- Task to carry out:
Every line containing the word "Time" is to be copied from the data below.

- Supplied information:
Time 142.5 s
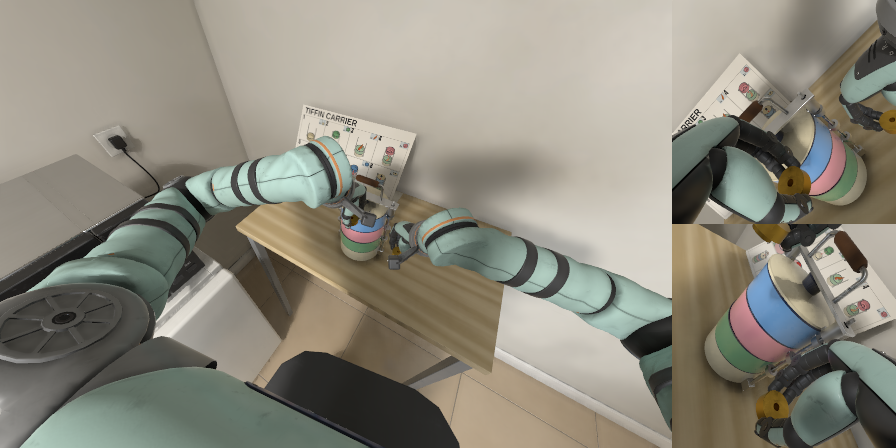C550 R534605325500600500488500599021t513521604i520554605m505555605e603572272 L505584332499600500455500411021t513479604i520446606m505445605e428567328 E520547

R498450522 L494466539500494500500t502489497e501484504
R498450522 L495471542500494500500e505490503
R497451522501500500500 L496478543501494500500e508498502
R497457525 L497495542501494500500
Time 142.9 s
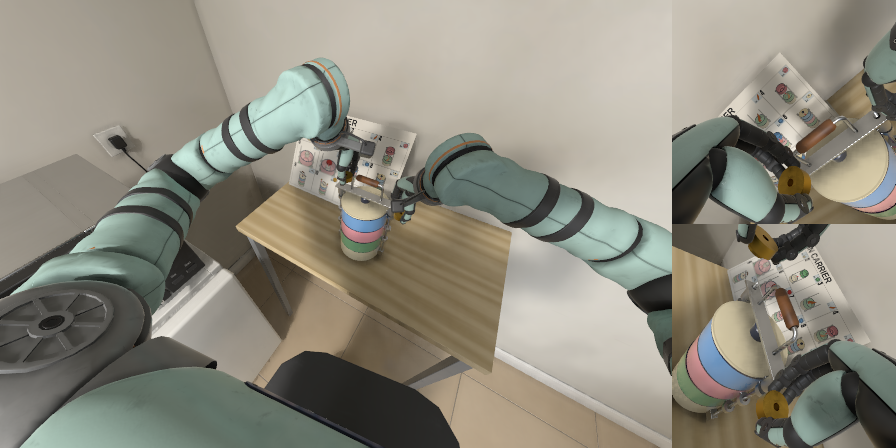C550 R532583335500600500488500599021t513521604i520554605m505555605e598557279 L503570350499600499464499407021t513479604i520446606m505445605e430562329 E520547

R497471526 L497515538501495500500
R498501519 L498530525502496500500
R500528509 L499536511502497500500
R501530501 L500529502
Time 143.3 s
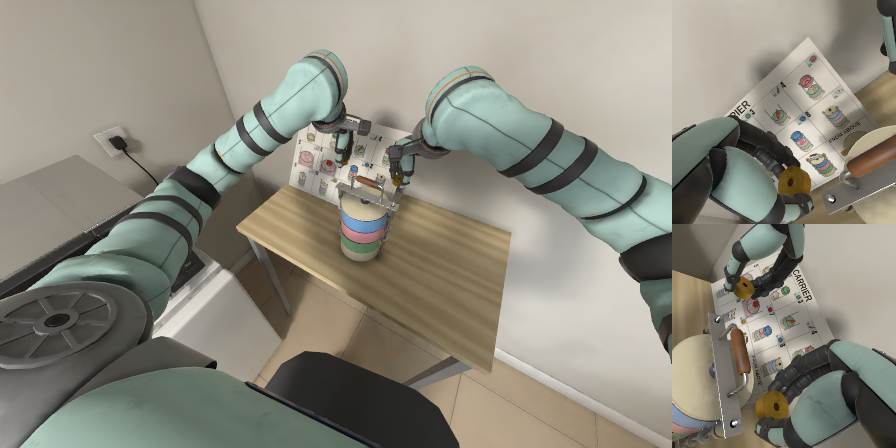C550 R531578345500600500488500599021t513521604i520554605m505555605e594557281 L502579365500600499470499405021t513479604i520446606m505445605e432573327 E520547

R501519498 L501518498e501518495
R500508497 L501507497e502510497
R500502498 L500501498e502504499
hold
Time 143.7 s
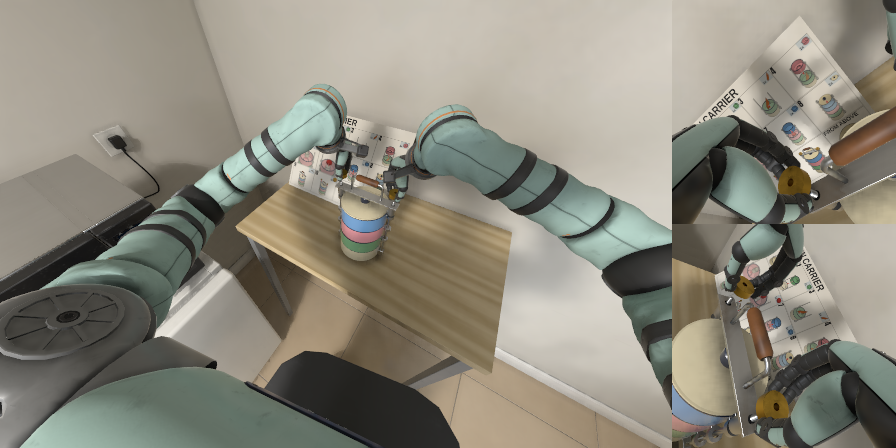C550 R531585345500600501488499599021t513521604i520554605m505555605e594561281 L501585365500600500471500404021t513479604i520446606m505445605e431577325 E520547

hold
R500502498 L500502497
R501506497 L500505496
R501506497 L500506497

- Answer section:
Time 142.5 s
Time 142.9 s
Time 143.3 s
Time 143.7 s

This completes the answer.